In a previous article, I discussed getting started with Git, mainly focusing on using Git when working alone. The core philosophy of Git, however, revolves around the concept of a distributed version control system.

The concept of “distributed” means there exist many independent versions of a single project, each with their own history. Thus, Git is a tool that helps you work with a team that may be geographically distributed.

We discussed how you could manage your files with Git in the previous tutorial, but the aim was to get familiarized with the concepts of git (add, commit, push). Now that you know how Git works locally, you are in a good position to start using the more advanced features.

Cloning

The first step in the process is to get the code (assuming Git is installed) from a remote resource. remote refers to a remote version of a repository or project. We begin by cloning the resource, using the command git clone.

git clone https://github.com/sdaityari/my_git_project.git

A clone URL can be obtained from a GitHub repository’s main page, in the sidebar. On successfully cloning the repository, a directory is created (by default, it’s the same name as the project). Another interesting fact is that the origin remote now points to the resource from which I cloned the repository (in this case, https://github.com/sdaityari/my_git_project.git).

Even though Git follows the distributed model, a central repository is usually maintained that contains stable, updated code.

Which protocol Should You Use When Cloning?

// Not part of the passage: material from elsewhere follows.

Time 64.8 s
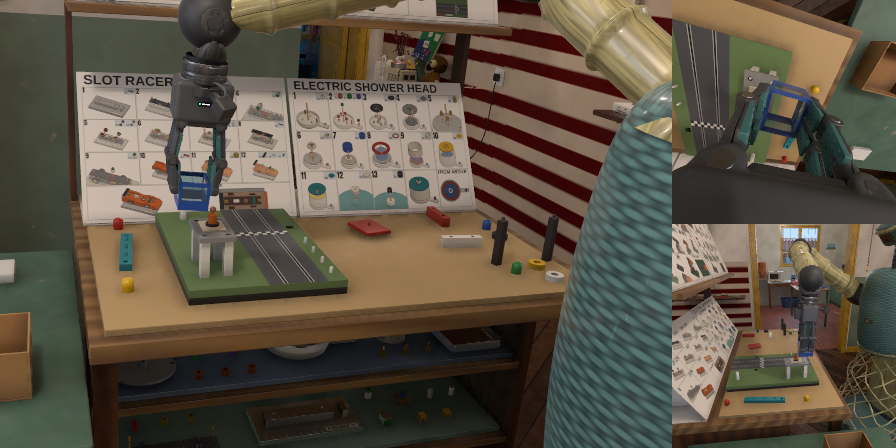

Notice that the repository is cloned over the https protocol in this example. The other popular choices that you have are ssh and git.

Cloning over the git protocol requires you to use the origin that looks something like git://github.com/[username]/[repository]. This does not provide any security except those of Git itself. It’s usually fast, but the big disadvantage is the inability to push changes as it gives only read-only access.

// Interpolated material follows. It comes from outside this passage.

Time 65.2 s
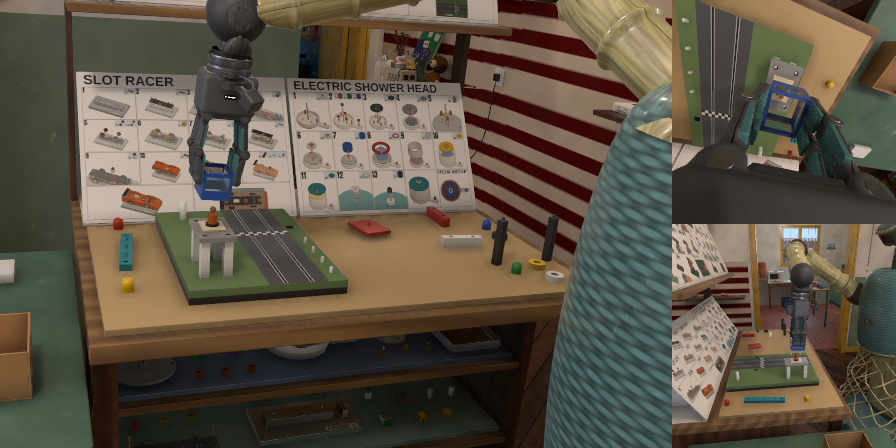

If you use the https protocol, your connection is encrypted. GitHub allows anonymous pulls over https for public repositories, but for pushing any code, your username and password would be verified. GitHub recommends using https over ssh.

The ssh protocol uses the public key authentication. This requires you to establish a connection with the remote server over ssh. To set up authentication using ssh, you need to generate your public/private key pair. In Linux, you run the following command in the terminal to generate your key pair. But if you use the GitHub desktop client, this process is done automatically by the software, and you get an email that an SSH key was added to your GitHub account.

ssh-keygen -t rsa -C "[email_address]"

Note: in these code examples, I will often include sections within square brackets. Those bracketed sections would be replaced with what’s indicated inside the brackets, but with the brackets removed.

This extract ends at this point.